The lazy-loading implementation will require careful consideration of how the knowledge base is accessed and utilized by the TEA agent. We need to ensure that the knowledge is loaded efficiently and only when it is needed, without introducing any performance bottlenecks or disrupting the agent's workflow. This may involve modifying the agent's code to include logic for checking the availability of the required knowledge and triggering the loading process when necessary.
Splitting the project-context.md file into domain-specific modules will involve analyzing the contents of the file and identifying logical groupings of information that can be separated into distinct modules. This will require a good understanding of the project's structure and the relationships between different components. The modules should be designed in a way that allows the DEV and SM agents to easily load only the relevant context for their respective domains, without having to load the entire file.
Creating slim knowledge files will involve identifying and removing any unnecessary or redundant information from the knowledge base. This may include removing outdated or irrelevant content, consolidating similar concepts, and optimizing the formatting of the files to reduce their size.

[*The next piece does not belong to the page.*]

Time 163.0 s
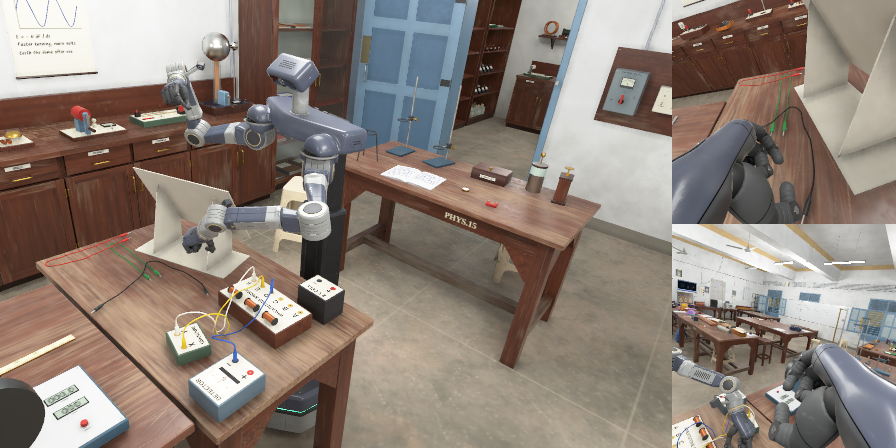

The goal is to create a leaner and more efficient knowledge base that can be loaded and processed more quickly, while still providing the agents with the information they need to perform their functions effectively.
Expected Outcome
Here's what we expect to see after implementing these changes:
| Metric | Before | After | Improvement |
|---|---|---|---|
| System Overhead | 18.6% | 15.2% | -3.4% |
| TEA + ATDD (typical) | 67% | 25% | -42% |
| Available for work | 33% | 75% | +42% |
With these improvements, we'll have much more context available for actual work, leading to better performance and fewer context overflow errors. Reducing the system overhead will free up more resources for the agents to perform their functions efficiently. The significant reduction in TEA + ATDD context usage will make it possible to handle more complex tasks without running into context overflow issues. And the increased availability of context for work will allow the agents to process more information and execute more sophisticated workflows.